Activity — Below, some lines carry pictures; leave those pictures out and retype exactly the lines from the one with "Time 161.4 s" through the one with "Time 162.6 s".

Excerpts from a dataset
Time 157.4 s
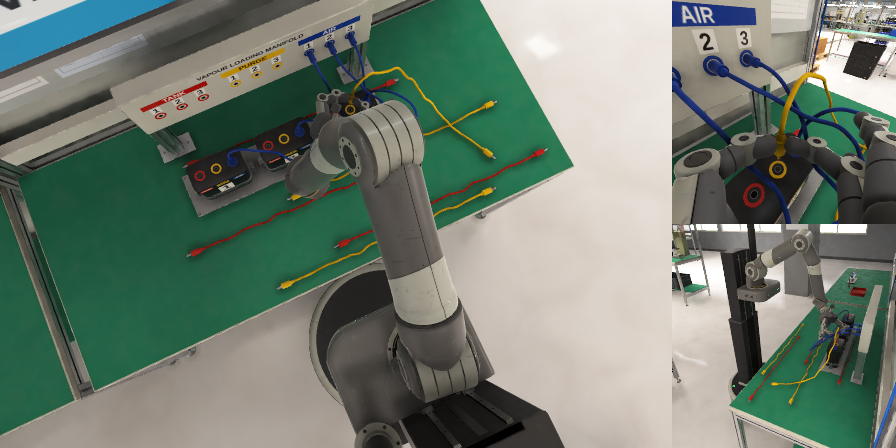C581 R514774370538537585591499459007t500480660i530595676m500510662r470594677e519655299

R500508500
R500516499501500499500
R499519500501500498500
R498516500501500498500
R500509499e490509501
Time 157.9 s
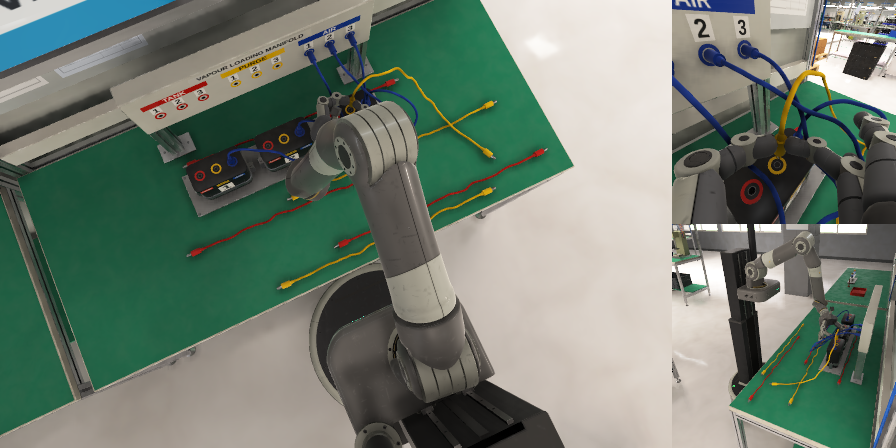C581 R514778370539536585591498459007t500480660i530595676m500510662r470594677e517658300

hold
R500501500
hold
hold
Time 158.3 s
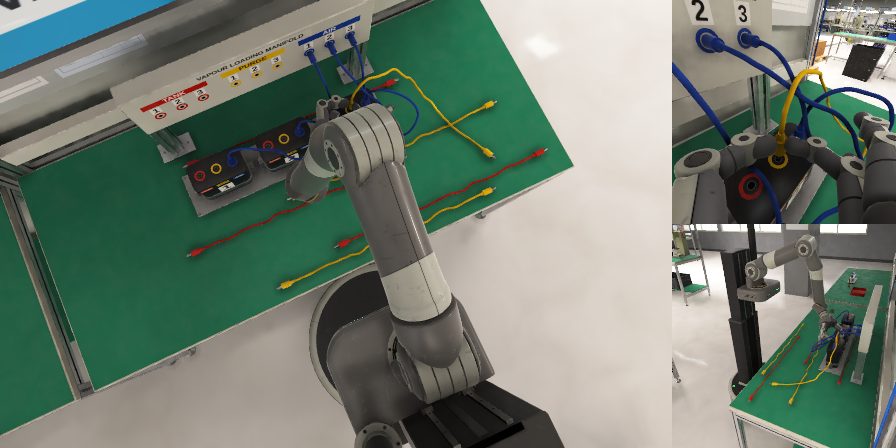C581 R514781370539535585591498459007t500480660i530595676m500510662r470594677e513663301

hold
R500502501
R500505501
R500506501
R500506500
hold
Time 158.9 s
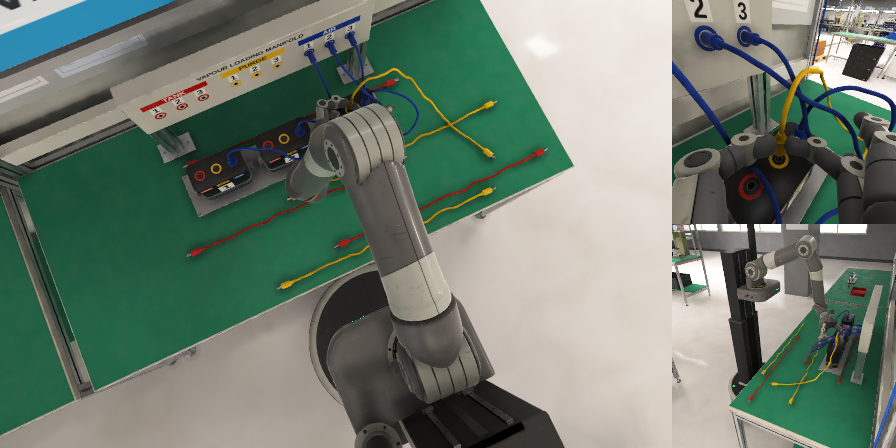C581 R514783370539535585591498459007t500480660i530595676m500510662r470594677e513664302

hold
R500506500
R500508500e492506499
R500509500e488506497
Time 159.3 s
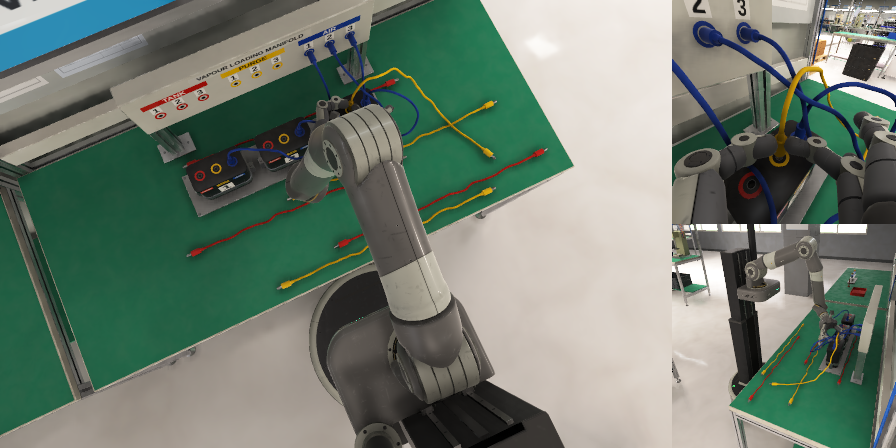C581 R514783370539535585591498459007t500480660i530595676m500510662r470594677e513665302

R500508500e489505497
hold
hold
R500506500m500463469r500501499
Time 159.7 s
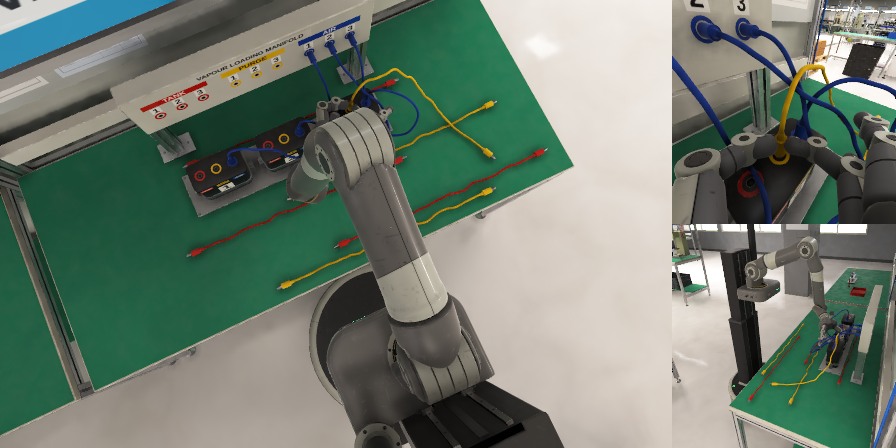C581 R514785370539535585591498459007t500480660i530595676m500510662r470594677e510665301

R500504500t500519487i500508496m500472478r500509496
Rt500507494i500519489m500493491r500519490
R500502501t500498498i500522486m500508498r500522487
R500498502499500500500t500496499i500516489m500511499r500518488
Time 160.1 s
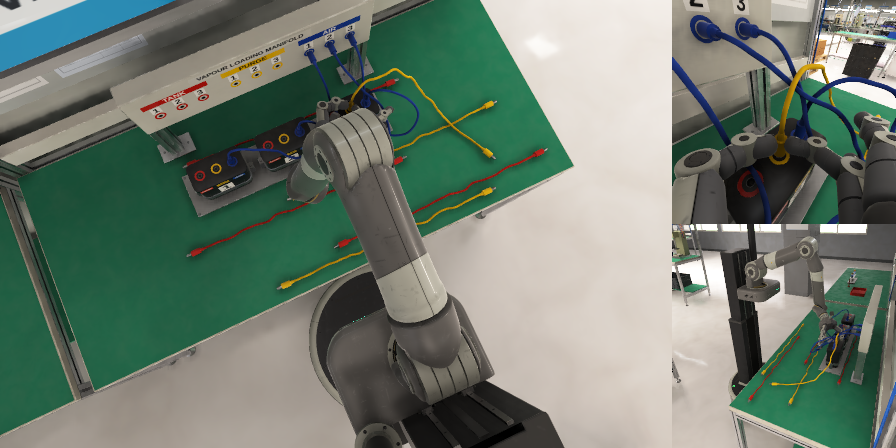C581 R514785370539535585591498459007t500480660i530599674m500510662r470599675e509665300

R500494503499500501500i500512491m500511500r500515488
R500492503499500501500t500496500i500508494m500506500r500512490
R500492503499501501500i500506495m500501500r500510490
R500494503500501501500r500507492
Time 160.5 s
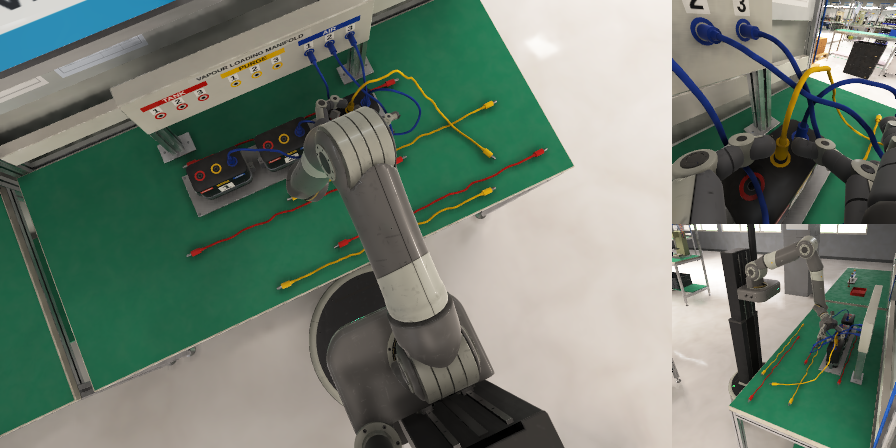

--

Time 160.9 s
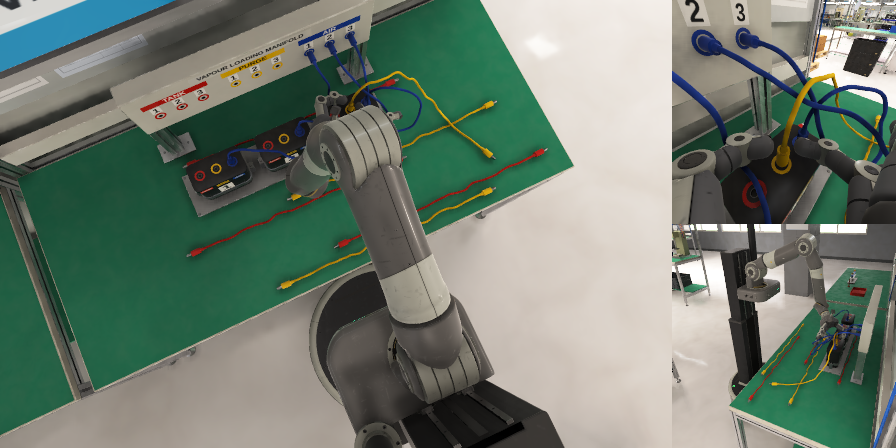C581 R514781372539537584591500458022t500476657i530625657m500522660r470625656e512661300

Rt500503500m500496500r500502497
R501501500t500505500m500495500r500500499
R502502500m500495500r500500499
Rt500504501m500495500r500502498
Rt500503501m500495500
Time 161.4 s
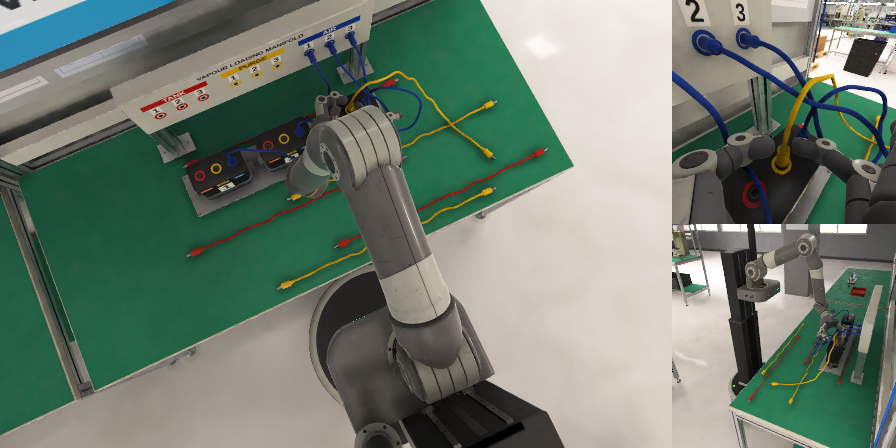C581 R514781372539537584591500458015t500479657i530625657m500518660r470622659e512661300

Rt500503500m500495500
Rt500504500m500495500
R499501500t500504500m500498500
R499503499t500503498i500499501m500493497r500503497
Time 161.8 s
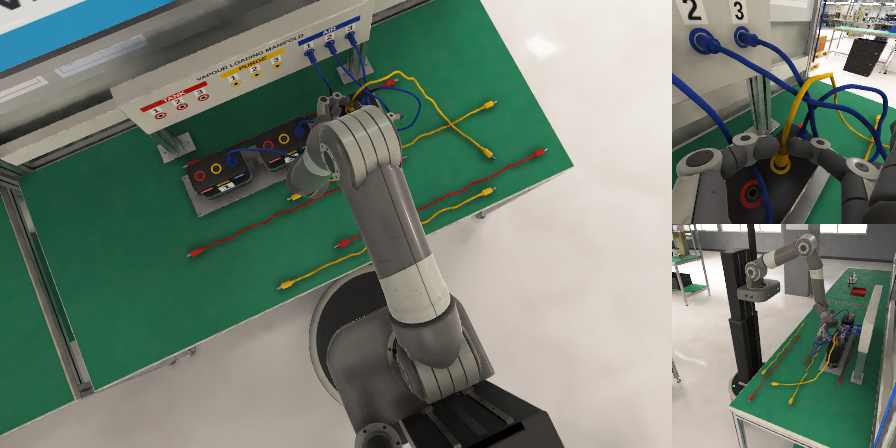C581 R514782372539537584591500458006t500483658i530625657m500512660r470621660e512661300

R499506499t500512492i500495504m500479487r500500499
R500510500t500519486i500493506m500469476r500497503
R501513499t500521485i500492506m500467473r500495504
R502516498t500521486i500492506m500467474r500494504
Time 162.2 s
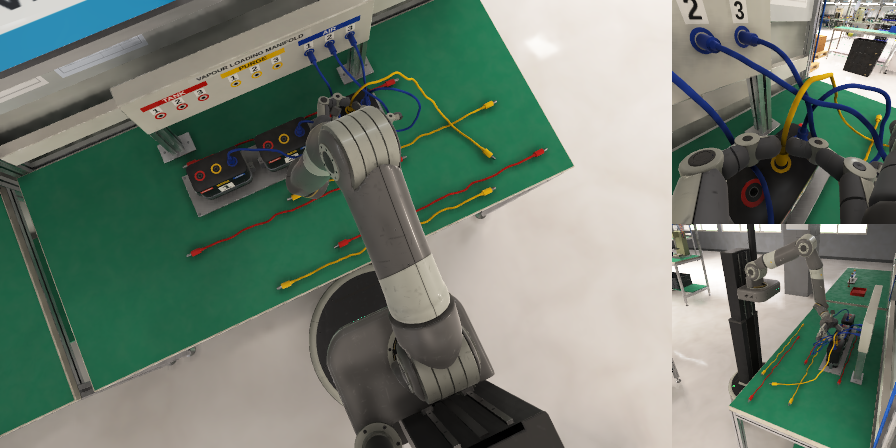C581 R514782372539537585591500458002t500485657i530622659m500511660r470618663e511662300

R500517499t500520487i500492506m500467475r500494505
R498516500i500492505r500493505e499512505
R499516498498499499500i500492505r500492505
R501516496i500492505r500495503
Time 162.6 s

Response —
Time 161.4 s
C581 R514781372539537584591500458015t500479657i530625657m500518660r470622659e512661300

Rt500503500m500495500
Rt500504500m500495500
R499501500t500504500m500498500
R499503499t500503498i500499501m500493497r500503497
Time 161.8 s
C581 R514782372539537584591500458006t500483658i530625657m500512660r470621660e512661300

R499506499t500512492i500495504m500479487r500500499
R500510500t500519486i500493506m500469476r500497503
R501513499t500521485i500492506m500467473r500495504
R502516498t500521486i500492506m500467474r500494504
Time 162.2 s
C581 R514782372539537585591500458002t500485657i530622659m500511660r470618663e511662300

R500517499t500520487i500492506m500467475r500494505
R498516500i500492505r500493505e499512505
R499516498498499499500i500492505r500492505
R501516496i500492505r500495503
Time 162.6 s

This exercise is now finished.